Prep 5 hrs
Cook 7 hrs
I saw this on Emeril Live and it looked so good I decided I had to try it. Since I live alone, I'll have to wait for my next big BBQ to try it out.
- 1 boneless pork butt, about 4 pounds
- 22.18 ml dark brown sugar
- 14.79 ml Emeril's Original Essence (recipe on Recipezaar if you don't have it)
- 7.39 ml salt
- 7.39 ml cumin
- 7.39 ml paprika
- 7.39 ml fresh ground pepper
- 7.39 ml cayenne
- 8 hamburger buns
- Coleslaw (Recipe on Recipezaar)
Wet Mop Basting Sauce
- 236.59 ml white vinegar
- 236.59 ml apple cider vinegar
- 14.79 ml dark brown sugar
- 14.79 ml red pepper flakes
- 14.79 ml cracked black pepper
- 236.59 ml apple cider vinegar
- 236.59 ml ketchup
- 44.37 ml packed dark brown sugar
- 14.79 ml yellow mustard
- 14.79 ml molasses
- 4.92 ml salt
- 1 dried crushed red pepper flakes
- Wet Mop Basting Sauce: The night before you cook the pork, combine all the ingredients in a large bowl and whisk well.
- Refrigerate and let the flavors blend overnight.

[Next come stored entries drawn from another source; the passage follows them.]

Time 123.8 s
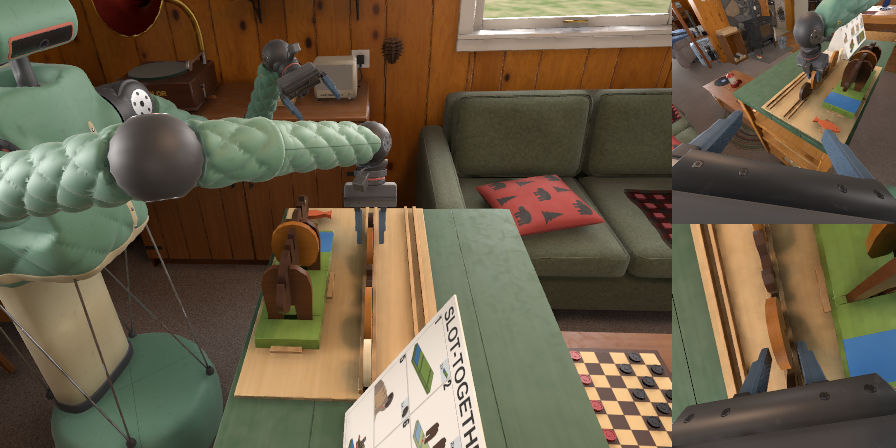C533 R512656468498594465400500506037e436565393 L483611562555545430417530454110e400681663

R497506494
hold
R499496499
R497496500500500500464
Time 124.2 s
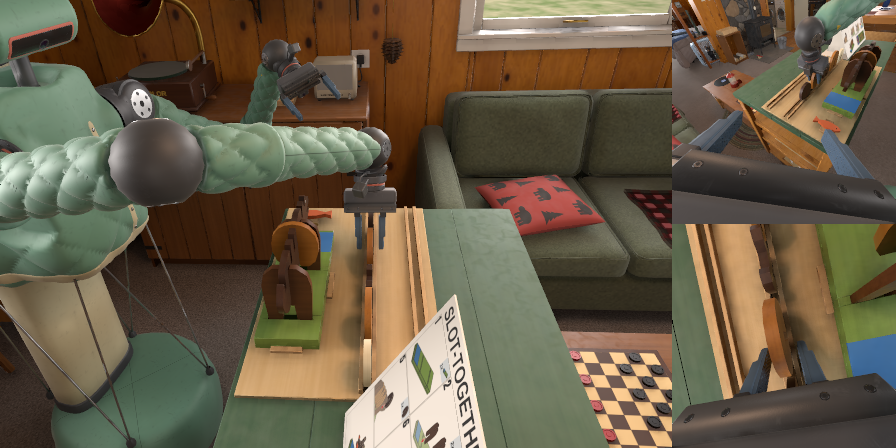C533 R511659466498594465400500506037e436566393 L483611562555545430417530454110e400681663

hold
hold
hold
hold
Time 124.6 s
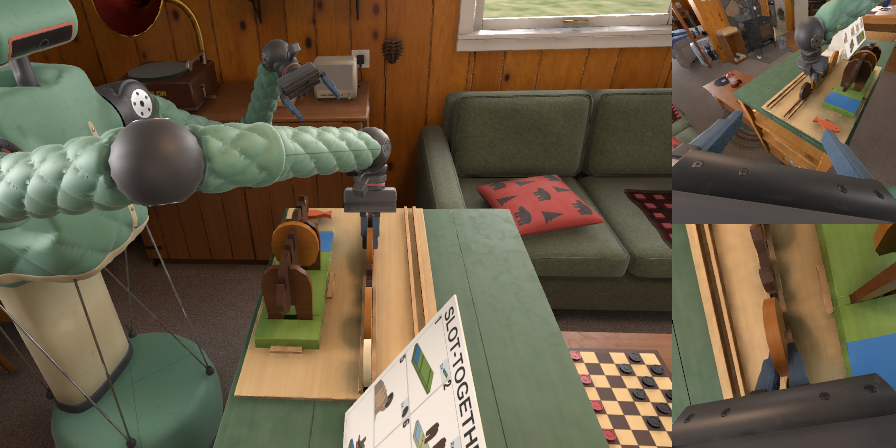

- Barbecued Pulled Pork: Place the pork in a baking dish.
- In a bowl, combine the spices.
- Rub the seasoning evenly over the pork to coat.
- Cover with plastic and refrigerate at least 4 hours or overnight.

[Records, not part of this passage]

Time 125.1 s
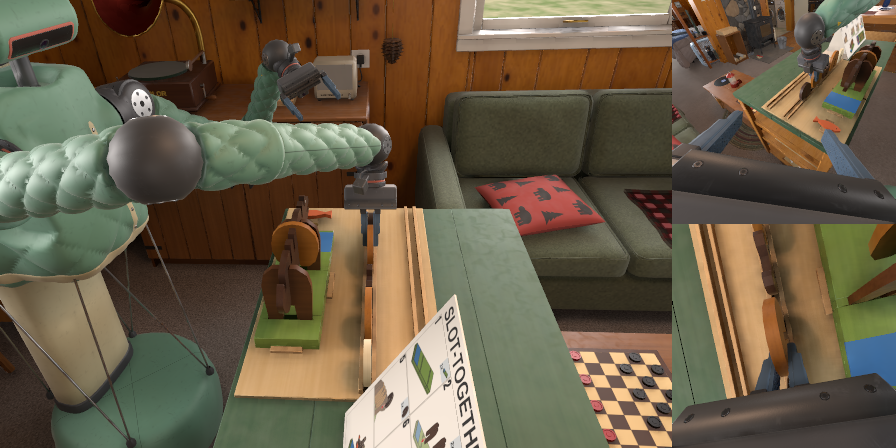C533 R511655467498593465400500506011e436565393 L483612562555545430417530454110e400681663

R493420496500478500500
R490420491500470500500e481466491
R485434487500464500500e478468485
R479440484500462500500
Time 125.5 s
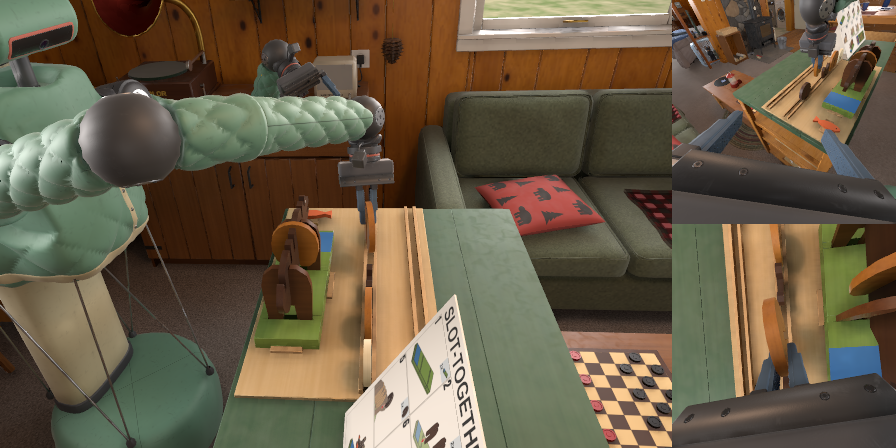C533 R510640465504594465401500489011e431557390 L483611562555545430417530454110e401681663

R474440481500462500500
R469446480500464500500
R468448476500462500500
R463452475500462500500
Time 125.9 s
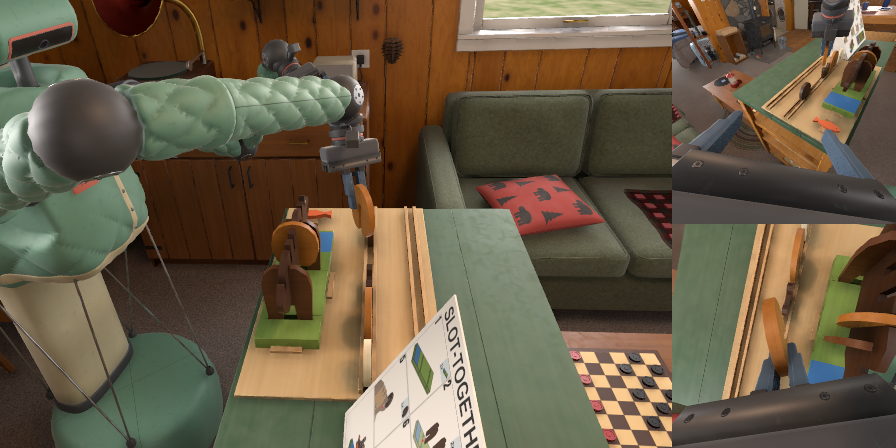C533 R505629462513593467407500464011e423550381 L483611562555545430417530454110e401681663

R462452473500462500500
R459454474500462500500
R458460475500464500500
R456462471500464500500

- Preheat oven or smoker to 225 degrees F.
- Bring the pork to room temperature and place in a roasting pan, fat side up.

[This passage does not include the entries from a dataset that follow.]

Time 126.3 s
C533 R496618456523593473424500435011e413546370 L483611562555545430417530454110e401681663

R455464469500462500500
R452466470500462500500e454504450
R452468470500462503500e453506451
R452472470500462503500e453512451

- Slow cook in the oven, basting with the Wet Mop Basting Sauce every 45 minutes, until tender and the internal temperature reaches 160 degrees F.
- (The cooking should take about 6- 7 hours.) Remove from the oven and let rest for 20 minutes.
- With a knife and fork, pull the meat apart into small slices of chunks.
- Toss with the barbecue sauce, to taste, and divide among the buns.
- Top with Emeril's cole slaw.
- Barbecue Sauce: In a bowl, combine all the ingredients and whisk well to dissolve the sugar.
- Place in a squeeze bottle and dress the pulled pork to taste.
This was very tender when still hot in the pan with the "mopping" sauce. I poured it off and served it with the "barbecue" sauce. I thought both sauces were too vinegary--so I tossed them and used a barbecue sauce from the market. If I made it again, I would cut down on the vinegar in both sauces.
I used this for the basis for crock pot pulled pork. I only made one sauce and added liquid smoke and not quite as much vineagar. However, growing up in the Carolinas, I prefer this recipe much better than the overwhelmingly sweet ones. Thanks so much
My husband, kids and I have been making this recipe for over two years now. It takes a lot of time but is definately worth every minute. I have had tons of comments on how vinegary the house smells (some think not in a good way) when they walk in and I always tell them, just wait....you will like it. You have to get the whole "picture", yes the sauce smells vinegary but once you marry it with the pork and the homemade coleslaw it's magic and amazing, my mouth waters just thinking about it. The only suggestion that I have is to maybe cut the cayenne pepper in half as it is every part of this recipe, the rub, the mop sauce, bbq sauce and even the coleslaw have cayenne in it or at least seems as if it does. I think this recipe is probably our favourite recipe that we make, that says alot as there are a few favourites that we make often. Mmmmmmmm!!